По времени с илиодоровским делом совпало планируемое увольнение Лукьянова от должности обер-прокурора Синода, и Столыпин просил государя повременить с решением, чтобы данный акт не обрел в общественном мнении политического подтекста.

«Поэтому я Вашему Величеству, – напоминал Столыпин Николаю II, – неоднократно заявлял, что за действия по отношению к Илиодору… ответственен исключительно я. Если теперь вся видимость обстоятельства (хотя по существу это и не так) сложится таким образом, как будто С.М. Лукьянов отставлен за Илиодора, то совесть моя будет меня мучить, что я не отстоял его перед Вашим Величеством.

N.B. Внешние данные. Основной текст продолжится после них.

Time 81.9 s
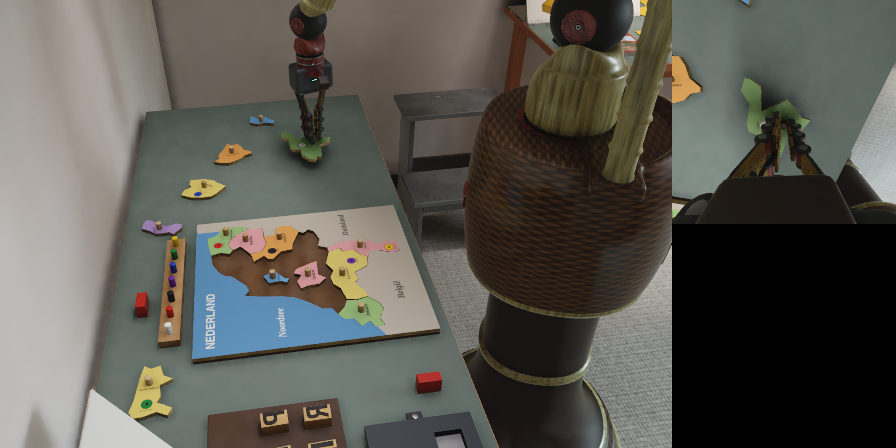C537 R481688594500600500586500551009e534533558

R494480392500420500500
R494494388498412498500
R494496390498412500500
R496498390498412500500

Для государственного человека нет большего поступка и большего греха, чем малодушие»[728]. Государь согласился с мнением Столыпина, и отставка Лукьянова была отодвинута до мая 1911 г.

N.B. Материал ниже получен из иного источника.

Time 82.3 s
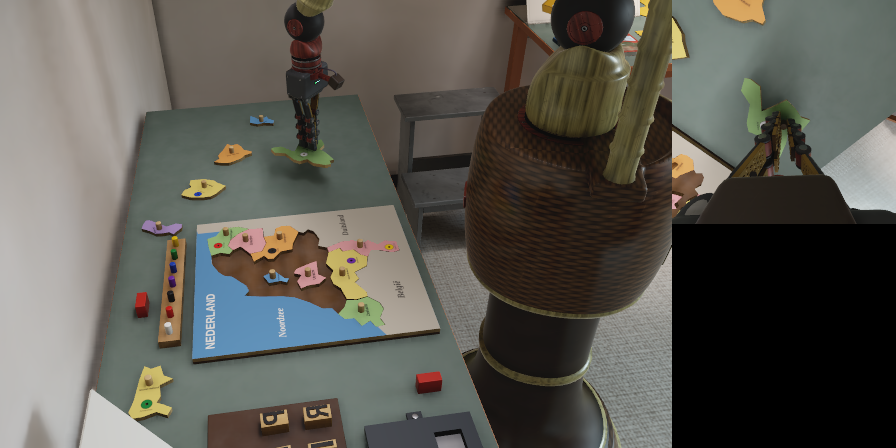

Знаменательно, что кризис доверия вытекал именно из-за отказа Госсовета утвердить законопроект о западных земствах. А ведь это была первая реформа Столыпина, защищавшая напрямую интересы православной церкви в Западной России. В результате ее осуществления православное духовенство получило преимущественное право представлять русское население на земских выборах и тем самым обрело статус краевой элиты. Католики и униаты оказались не в состоянии противостоять росту влияния Восточной церкви. Как известно, один из лидеров думского блока националистов епископ Люблинский и Седлецкий Евлогий поддержал проект введения земства в Западном крае. После думского выступления Столыпина по проекту, завершившегося словами: «Западный край – край русский навеки» – Евлогий вошел в правительственную ложу и троекратно поцеловал Столыпина[729].